Use a notebook to manipulate a file before ingesting data?
We have several .csv ( or Excel ) files which have things like subtotals, title rows w/ merged cells, and other things non-conducive to using as an Incorta data source.
Is is possible to use a notebook to access the uploaded file, delete rows we don't want ( e.g. every row labeled "subtotal" ), strip out header rows which aren't headers or data, and then use the file as a data source?
Is this task only needed for one time only? If the files are uploaded periodically and you would like to perform this task as part of incremental refresh, you can consider creating a materialized view for performing this task.
Although it is not officially supported, PySpark MV can access the data file from the disk using those python file access API. Incorta PySpark MV does require a save(<data frame>) in the end. Also, Incorta runs the MV logic during saving the materialized view, not just when you run it explicitly or schedule to run it.
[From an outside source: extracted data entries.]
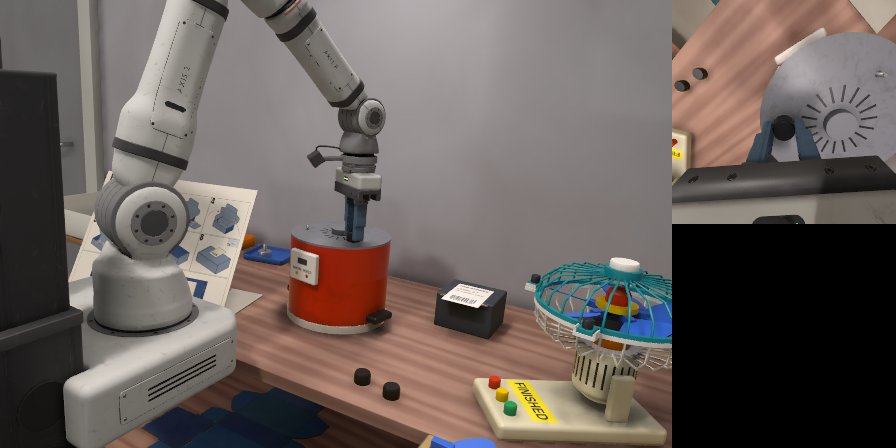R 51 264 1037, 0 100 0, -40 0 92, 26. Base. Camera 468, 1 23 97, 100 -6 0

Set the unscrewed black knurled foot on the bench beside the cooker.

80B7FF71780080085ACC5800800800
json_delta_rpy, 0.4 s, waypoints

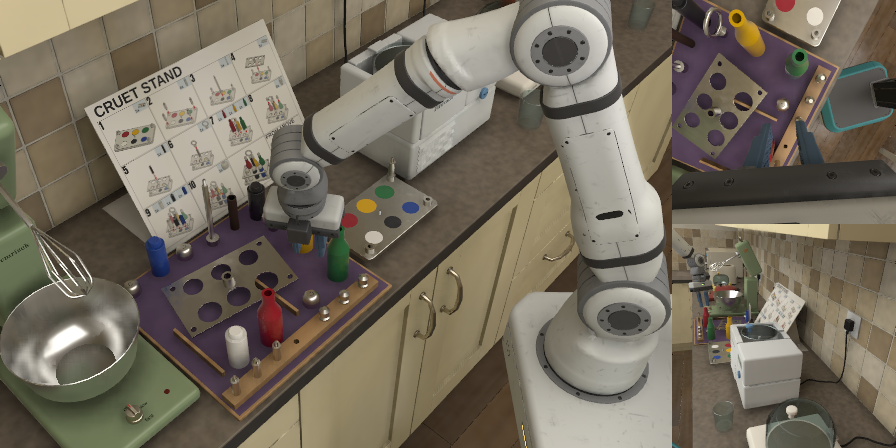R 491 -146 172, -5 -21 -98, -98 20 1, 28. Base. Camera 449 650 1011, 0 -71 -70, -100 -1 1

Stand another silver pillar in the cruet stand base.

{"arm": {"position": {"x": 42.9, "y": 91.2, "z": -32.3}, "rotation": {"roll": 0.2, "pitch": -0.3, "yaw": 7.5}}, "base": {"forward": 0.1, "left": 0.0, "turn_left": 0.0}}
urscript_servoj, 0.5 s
The files you save from the MV will be generated each time you hit save. Incorta Notebook is launched from the screen when you create a MV. It is not, as of the current release (release 5), a generic purpose of notebook.
Alternatively, you can use any python program including the one you create from a notebook outside Incorta to manipulate files before the file is ready to consume by Incorta. During incremental refresh, Incorta can pick up the files from the <tenant folder>/data folder or you can use the Data Lake - Local Files feature to access a file that can be accessible from Incorta loader service process outside the tenant folder.